Bugs in planner's equivalence-class processing
I looked into the problem reported in bug #7604 (Bill MacArthur was kind
enough to send me a reproducer off-list). The error can be demonstrated
by this example in the regression test database:
select f1, unique2, case when unique2 is null then f1 else 0 end
from int4_tbl a left join tenk1 b on f1 = unique2
where (case when unique2 is null then f1 else 0 end) = 0;
If you look at the output of the basic join:
regression=# select f1, unique2, case when unique2 is null then f1 else 0 end
regression-# from int4_tbl a left join tenk1 b on f1 = unique2;
f1 | unique2 | case
-------------+---------+-------------
0 | 0 | 0
123456 | | 123456
-123456 | | -123456
2147483647 | | 2147483647
-2147483647 | | -2147483647
(5 rows)
it's obvious that only the first of these rows passes the added WHERE
condition, so the query should produce just that row; but what you
actually get in 9.2 is all five rows! EXPLAIN gives a clue what's
going wrong:
Nested Loop Left Join (cost=0.00..22.51 rows=1 width=8)

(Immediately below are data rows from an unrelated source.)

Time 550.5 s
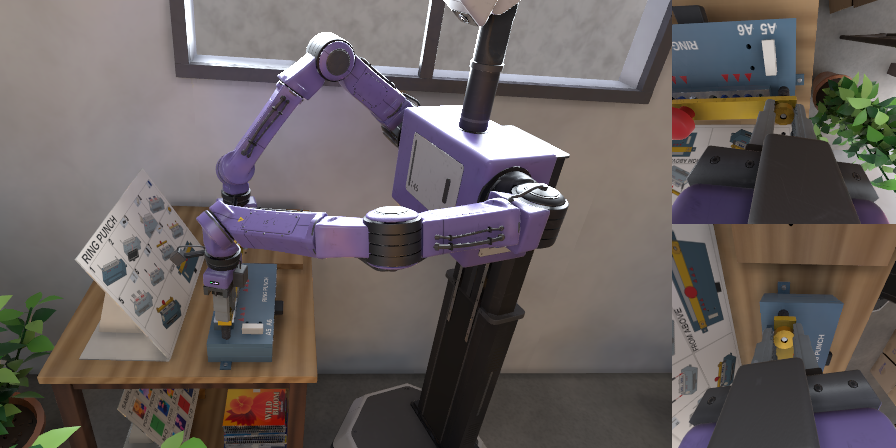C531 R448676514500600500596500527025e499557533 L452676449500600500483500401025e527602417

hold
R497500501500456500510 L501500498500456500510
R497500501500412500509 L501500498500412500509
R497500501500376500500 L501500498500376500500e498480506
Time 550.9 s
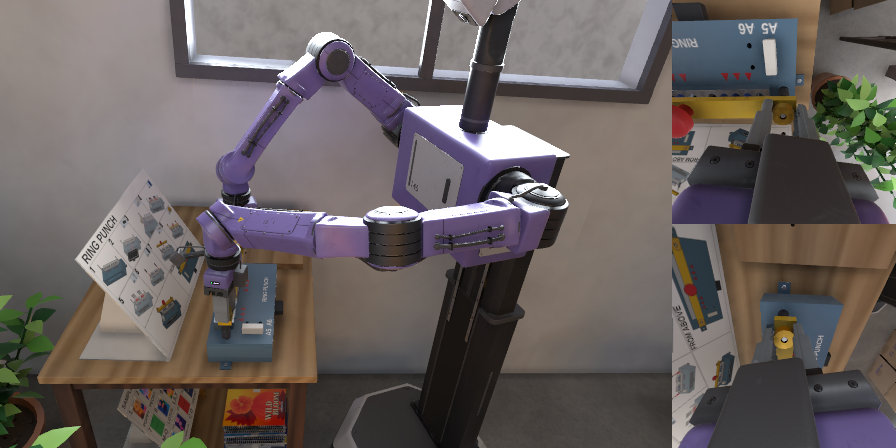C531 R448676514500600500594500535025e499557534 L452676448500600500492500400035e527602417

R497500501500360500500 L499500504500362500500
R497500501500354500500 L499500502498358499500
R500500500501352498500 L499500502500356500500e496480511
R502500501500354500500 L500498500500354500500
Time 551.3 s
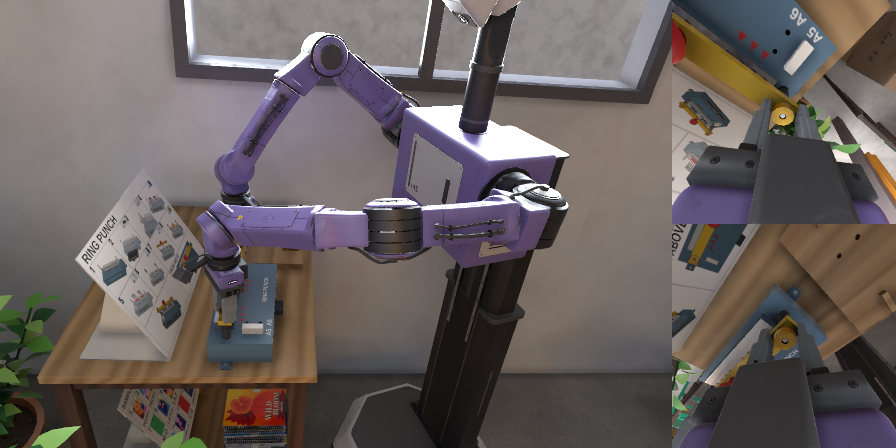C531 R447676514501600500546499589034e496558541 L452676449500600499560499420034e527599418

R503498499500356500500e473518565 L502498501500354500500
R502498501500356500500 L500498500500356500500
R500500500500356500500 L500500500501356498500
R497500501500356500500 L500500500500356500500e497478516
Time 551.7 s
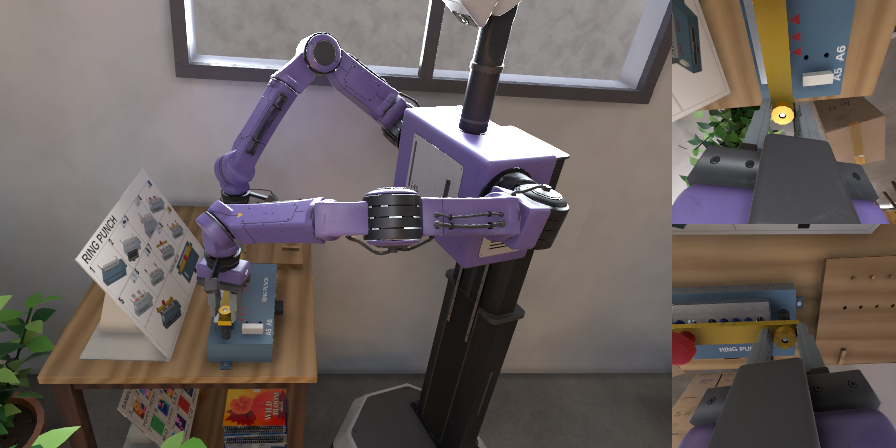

-> Seq Scan on int4_tbl a (cost=0.00..1.05 rows=5 width=4)
-> Index Only Scan using tenk1_unique2 on tenk1 b (cost=0.00..4.28 rows=1 w
idth=4)
Index Cond: (unique2 = a.f1)
Filter: (CASE WHEN (unique2 IS NULL) THEN a.f1 ELSE 0 END = 0)
(5 rows)
The filter condition has been dropped down to the scan of tenk1 (relying
on a.f1 being passed in as a parameter), which is wrong since there it
is unable to filter null-extended rows produced by the left join
operator.
At first I didn't see how this could be happening: the code for placing
quals looks at RestrictInfo.nullable_relids, and this qual should have
tenk1 in its nullable_relids since it's above a left join to tenk1.
But gdb soon told me that that wasn't what join_clause_is_movable_to was
seeing. Eventually I figured out that the equivalence-class machinery
was eating the clause (forming an EquivalenceClass consisting of the
CASE expression and the constant 0) and reconstructing a new clause that
didn't have nullable_relids set.
So this is essentially an oversight in the patch that added tracking of
nullable_relids. I got confused about the difference between
outerjoin_delayed (this clause, as a whole, is not outerjoin_delayed
because its natural semantic level would be at the join anyway) and
having nonempty nullable_relids, and thought that equivalence-class
processing would never see such clauses because it doesn't accept
outerjoin_delayed clauses. So there's no code in equivclass.c to
compute nullable_relids sets for constructed clauses. At some point
it might be worth adding same, but for now I'm just going to tweak
distribute_qual_to_rels to not believe that clauses with nonempty
nullable_relids can be equivalence clauses.
It gets worse though. Tracking clauses' nullable_relids is new in 9.2,
but variants of this example can be demonstrated to fail as far back
as 7.4. Here's one:
select q1, unique2, thousand, hundred
from int8_tbl a left join tenk1 b on q1 = unique2
where coalesce(thousand,123) = q1 and q1 = coalesce(hundred,123);
If you look at just the bare join output, there are no rows that
should pass the WHERE clause, but actually what you get in 7.4-9.1
is
q1 | unique2 | thousand | hundred
-----+---------+----------+---------
123 | | |
123 | | |
(2 rows)
which is completely broken because it's not even a subset of the bare
join output :-(. 9.1 shows this EXPLAIN output:
Nested Loop Left Join (cost=0.00..42.48 rows=1 width=20)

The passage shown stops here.